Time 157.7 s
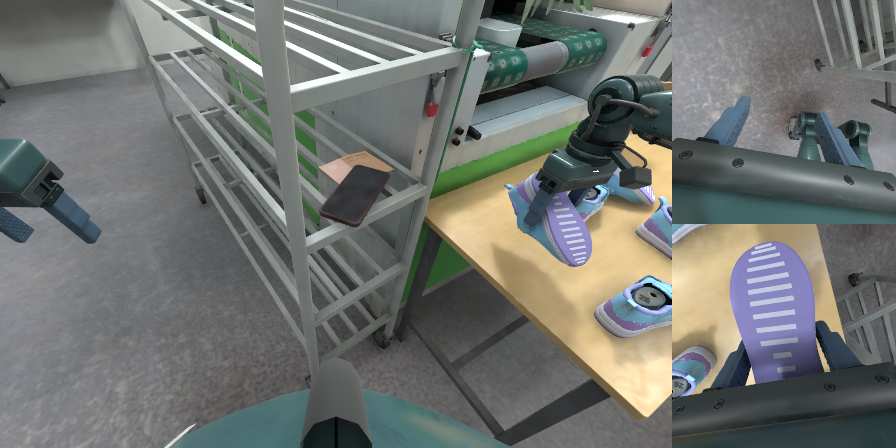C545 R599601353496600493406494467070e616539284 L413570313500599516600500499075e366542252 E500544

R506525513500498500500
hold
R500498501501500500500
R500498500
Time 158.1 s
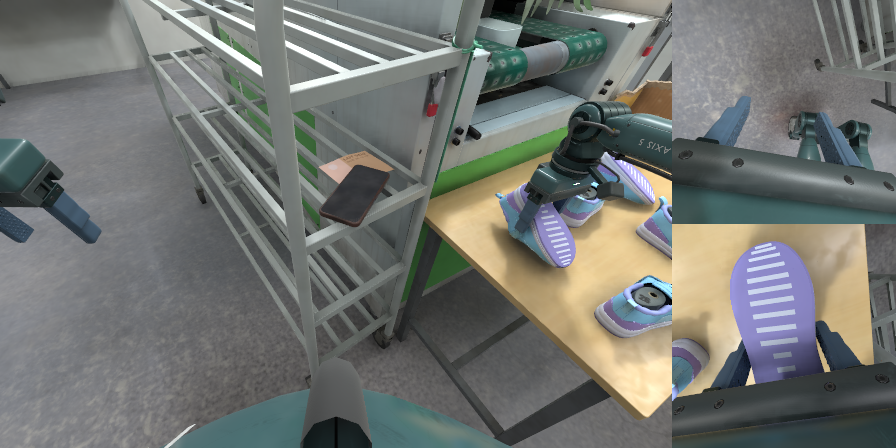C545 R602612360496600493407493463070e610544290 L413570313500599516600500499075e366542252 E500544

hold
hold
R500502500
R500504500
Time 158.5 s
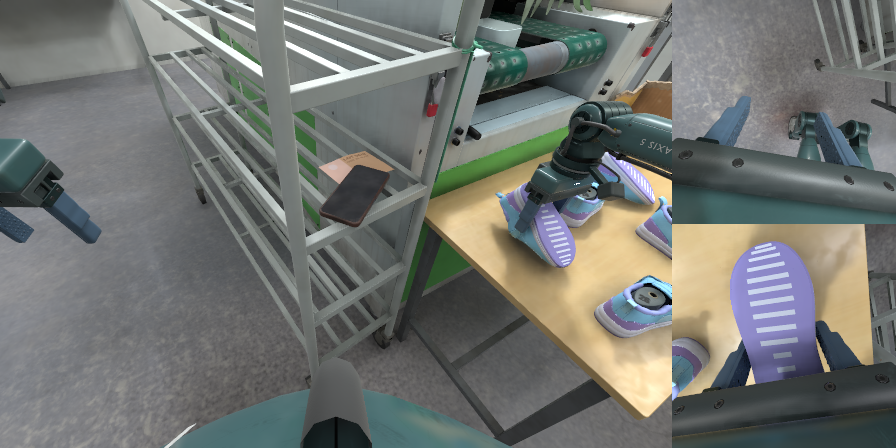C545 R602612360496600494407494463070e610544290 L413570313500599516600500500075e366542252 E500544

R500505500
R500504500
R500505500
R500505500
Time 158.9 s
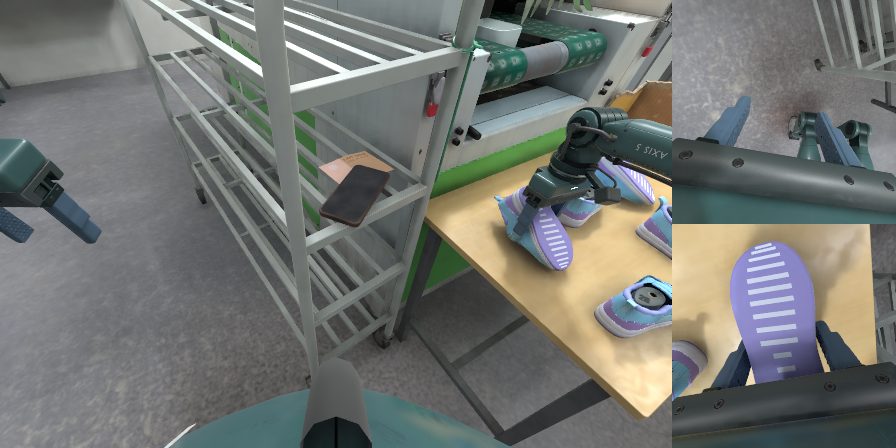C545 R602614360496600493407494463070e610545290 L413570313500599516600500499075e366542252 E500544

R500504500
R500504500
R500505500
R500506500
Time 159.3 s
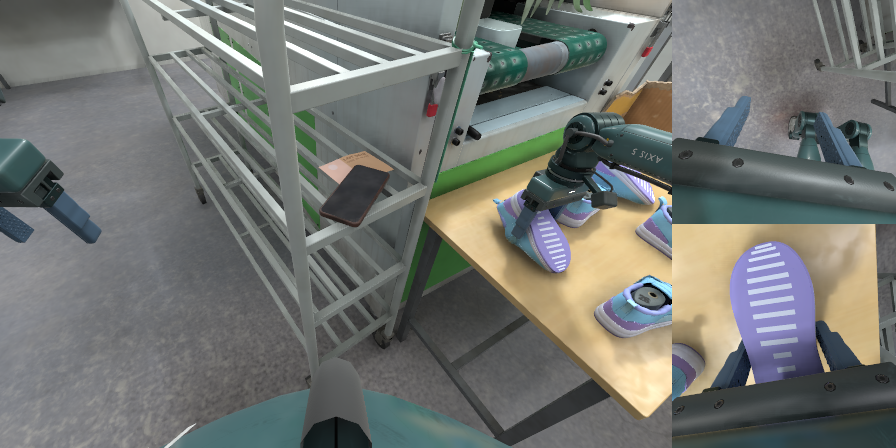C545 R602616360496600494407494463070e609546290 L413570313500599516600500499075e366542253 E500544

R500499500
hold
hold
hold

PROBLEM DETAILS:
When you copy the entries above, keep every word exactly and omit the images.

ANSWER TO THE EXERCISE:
Time 157.7 s
C545 R599601353496600493406494467070e616539284 L413570313500599516600500499075e366542252 E500544

R506525513500498500500
hold
R500498501501500500500
R500498500
Time 158.1 s
C545 R602612360496600493407493463070e610544290 L413570313500599516600500499075e366542252 E500544

hold
hold
R500502500
R500504500
Time 158.5 s
C545 R602612360496600494407494463070e610544290 L413570313500599516600500500075e366542252 E500544

R500505500
R500504500
R500505500
R500505500
Time 158.9 s
C545 R602614360496600493407494463070e610545290 L413570313500599516600500499075e366542252 E500544

R500504500
R500504500
R500505500
R500506500
Time 159.3 s
C545 R602616360496600494407494463070e609546290 L413570313500599516600500499075e366542253 E500544

R500499500
hold
hold
hold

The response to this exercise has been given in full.